O’Quinn supo que le estaba humillando. Lo saboreó como si fuera la mejor de las drogas.

—Será mejor que te dejes por las buenas. No quiero tener que pedir a mis hombres que te sujeten, sería demasiado violento para todos.

—Estoy deseando verlo —bufó Scorpio entre dientes. Después hizo fuerza con la cabeza contra el cañón. La pistola se sentía fría y se le clavaba en la frente. Apretaba las manos con tanta fuerza que las uñas se le clavaban en las palmas.

El de la barba recortada no movió el arma ni un centímetro. El chico le retaba con sus ojos oscuros. Casi podía verse reflejado en los grises de O’Quinn. Sabía que no le dispararía, o al menos no en la cabeza, pues tenía demasiado que perder. Aun así, no podía apaciguar su pulso acelerado.

El que ahora daba las órdenes centró su atención en Jason e hizo un ademán con la cabeza para instarle a que continuara con su labor. Hoover, de pelo rubio y ojos azul oscuro, procedió a obedecer. De malas maneras, aunque guardando cierto respeto, el hombre le pidió a Scorpio que separara brazos y piernas. Este cedió sin apartar la mirada de aquel que le tenía encañonado.

Jason comenzó por los hombros, empleando pequeños golpes con los que pretendía buscar la presencia de armas por debajo de la camisa negra. Annibal pensó que era demasiado estúpido, puesto que las dos pistolas que llevaba consigo abultaban bajo el pantalón a la altura de la cintura. Si uno se fijaba bien, se veían a simple vista. De los hombros bajó al pecho. El contacto le resultaba repulsivo, incluso le dio la sensación de que se detenía más de lo que era necesario, pero continuó sin moverse. Se dijo que tal vez no fuera lo peor que le sucediese ese día. ¿Dónde diablos se habían metido el Lobo y Biaggi? Hoover bajó por la cintura hasta que se topó con los vaqueros. Interceptó la Desert Eagle que descansaba en la parte frontal después de toparse con la culata tras la tela oscura. Annibal experimentó una punzada molesta cuando se vio despojado de ella. Mantuvo su expresión de mármol cuando comprobó el gesto de triunfo de O’Quinn al recibirla para después dejarla sobre el escritorio elegante del despacho. Aborrecía que otros tocaran sus armas, especialmente esa gentuza. Hoover no tardó en hallar la otra pistola en su espalda. La sacó de una forma tan brusca que le arañó la piel a la altura de las lumbares. Una vez más, el apuntado ni se inmutó. Y, una vez más, O’Quinn la recogió para dejarla junto a su gemela.

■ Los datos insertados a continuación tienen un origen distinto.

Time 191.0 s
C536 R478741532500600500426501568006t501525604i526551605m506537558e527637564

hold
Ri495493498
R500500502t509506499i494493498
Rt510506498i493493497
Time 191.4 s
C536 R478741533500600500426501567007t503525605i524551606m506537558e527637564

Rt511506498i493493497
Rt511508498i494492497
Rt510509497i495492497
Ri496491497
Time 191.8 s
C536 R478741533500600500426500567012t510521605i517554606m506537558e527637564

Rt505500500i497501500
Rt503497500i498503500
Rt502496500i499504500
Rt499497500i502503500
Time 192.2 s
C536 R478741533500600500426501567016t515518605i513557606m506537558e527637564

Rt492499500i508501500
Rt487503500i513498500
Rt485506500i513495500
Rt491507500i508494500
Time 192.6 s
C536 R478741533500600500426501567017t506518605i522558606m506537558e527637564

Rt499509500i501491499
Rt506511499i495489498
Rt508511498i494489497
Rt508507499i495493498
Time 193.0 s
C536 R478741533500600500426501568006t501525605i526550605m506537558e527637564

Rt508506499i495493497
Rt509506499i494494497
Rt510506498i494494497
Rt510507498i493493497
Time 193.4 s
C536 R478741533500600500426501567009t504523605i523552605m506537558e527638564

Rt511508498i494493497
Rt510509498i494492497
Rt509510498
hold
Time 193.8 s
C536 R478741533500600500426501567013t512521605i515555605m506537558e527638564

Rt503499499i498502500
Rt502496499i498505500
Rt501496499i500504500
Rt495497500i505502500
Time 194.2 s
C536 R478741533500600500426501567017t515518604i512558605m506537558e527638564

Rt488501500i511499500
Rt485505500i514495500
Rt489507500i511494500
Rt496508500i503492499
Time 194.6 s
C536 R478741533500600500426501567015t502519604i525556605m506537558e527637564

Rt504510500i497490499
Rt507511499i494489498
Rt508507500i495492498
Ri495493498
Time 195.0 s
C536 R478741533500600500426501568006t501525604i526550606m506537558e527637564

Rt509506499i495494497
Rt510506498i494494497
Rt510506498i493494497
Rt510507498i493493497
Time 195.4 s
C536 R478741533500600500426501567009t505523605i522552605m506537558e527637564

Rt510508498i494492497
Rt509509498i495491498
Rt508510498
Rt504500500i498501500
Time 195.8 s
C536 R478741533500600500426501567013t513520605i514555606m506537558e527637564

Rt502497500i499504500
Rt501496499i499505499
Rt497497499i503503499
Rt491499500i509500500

Era el turno de los tobillos. Jason no encontró nada y volvió a ponerse en pie de cara a la parte más incómoda de la exploración. Scorpio tuvo que hacer acopio de toda su fuerza de voluntad para evitar mover las piernas y deshacerse así del contacto. Las manos del rastreador se acercaron peligrosamente a las ingles del chico, quien hizo por convencerse de que ya había pasado por eso antes, que esta vez no sería peor. Se equivocaba. No notó los movimientos secos que esperaba en aquella zona, sino una fricción desagradable que no supo catalogar. Sintió un escalofrío de puro asco, pero no dijo nada. No lo pasó mejor cuando tocó su trasero por encima del pantalón.

Cuando terminó la inspección, Annibal se supo desnudo sin sus armas. Volvió a preguntarse por sus hombres, bastante más intranquilo en esta ocasión. Hacía rato que tenían que haber entrado. Su malestar aumentó. Mucho se temía que acababa de quedarse a merced de aquellos tipos y lo único que tenía en su defensa era su nombre. Había sido un error garrafal no haberse planteado que el viejo podría haber estado acompañado. Tendría que haber acabado con él ahí fuera. Su arrogancia le había llevado a la boca del lobo.

O’Quinn separó la pistola de la frente de Scorpio y retrocedió un par de pasos sin dejar de apuntarle. Vio que el cañón había dejado una marca enrojecida en su piel. También se percató de que el chico volvía a mostrar una expresión imperturbable.

—Ya no tiene más armas —informó Jason en voz alta. A continuación, se acercó al escritorio para coger la segunda pistola que le había arrebatado. La inspeccionó, cosa que molestó profundamente al propietario. El tipo se dio cuenta y sonrió—. No eres tan gallito sin tus pistolas, ¿eh, Scorpio? ¿Acojonado?

—No. —La aparente tranquilidad de Annibal rezumaba peligro—. Espero que estés disfrutando con esto, porque no vas a vivir mucho más.